I don't understand why it's so hard to find aftermarket pads that use similar backing and spring materials to the OEM ones, but it does seem to make a huge difference. If I listen hard enough, I can hear them clunk, but it's far more muted. In fact, the rear pads are loud AF in comparison, so I might just change those back to OEM.
 

victorofhavoc

Autocross Champion
Location
Kansas City
Dropping in for an update. I decided to just get the OEM front pads. Everything I read seems to be spot on: the clunk is always there, but the OEM pads have an extra layer of backing material that's softer than the metal plate, and it wraps around to the side of the pad that clunks in the carrier:

View attachment 276915

It also appears that the seating springs are stainless or some higher quality metal than the brittle springs found on the power stop pads (that keep breaking and are easily bent out of shape). I also followed the iSweep's note about keeping the proper angle, along with their video that illustrates the proper way to install these pads without bending the springs out of shape:


I don't understand why it's so hard to find aftermarket pads that use similar backing and spring materials to the OEM ones, but it does seem to make a huge difference. If I listen hard enough, I can hear them clunk, but it's far more muted. In fact, the rear pads are loud AF in comparison, so I might just change those back to OEM.
It's not that hard to find pads that have quality spring clips, you just have to expect to spend more than oem. Oem is the perfect compromise of quality to cost to cold grip because the engineers spent time to choose the best option for you. You can get more grip (with less life) and with a quality material/design, but you'll spend more...

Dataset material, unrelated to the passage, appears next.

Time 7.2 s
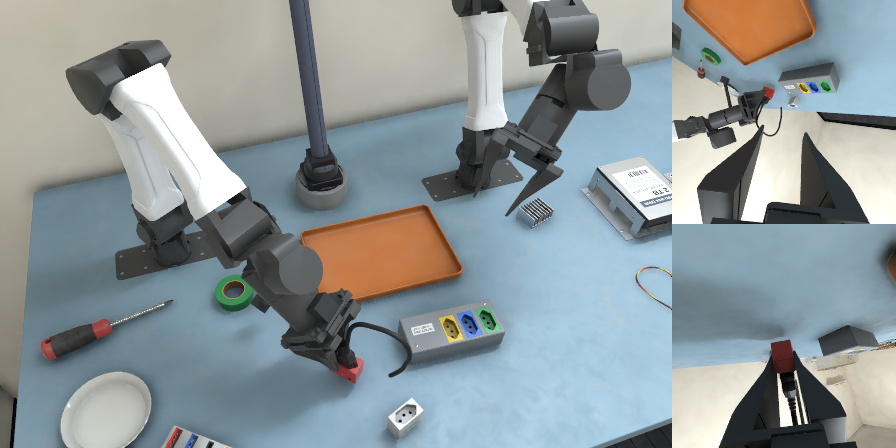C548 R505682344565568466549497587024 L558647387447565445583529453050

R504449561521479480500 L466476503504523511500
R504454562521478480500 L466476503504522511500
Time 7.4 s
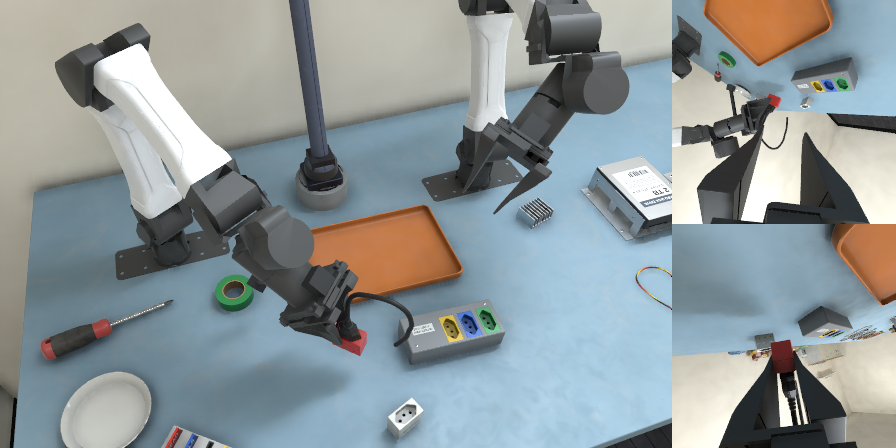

The gloc pads i ran before came with tabs that had no springs, but I had to grind them down with a dremel to get them to fit. Once they fit they were super snug and weren't going anywhere, but they were also over 300$ for a set. The ferodo pads i run now are wonderful and make virtually no noise, but again costly...
 

Belthasar

Passed Driver's Ed
Location
PA (USA)
Car(s)
Mk7 GSW 4Mo 6MT
Actually, never mind. The OEM pads clunk pretty loudly, too, as I found out at the start of this cold morning.

Oh well.
 

Belthasar

Passed Driver's Ed
Location
PA (USA)
Car(s)
Mk7 GSW 4Mo 6MT
Are you using paste? Is the spring clip a tight fit?

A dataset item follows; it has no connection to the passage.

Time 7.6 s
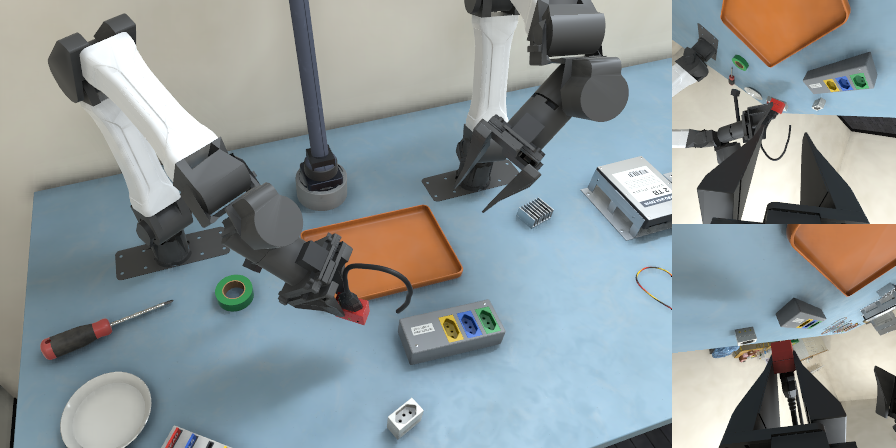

Spring clip is very tight; I followed the procedure in the iSweep video to get it to seat without deforming it. Each pad is snug and will not move by finger force.

I used some grease at the contact points for the springs, as detailed in the erWin shop manual procedure for brake pad service.
 

tigeo

Autocross Champion
I have never had issues with the EBC pads w/r to spring retainers - I use them out back only now as I have a BBK but even when I ran them on my OE fronts, no issues with noise.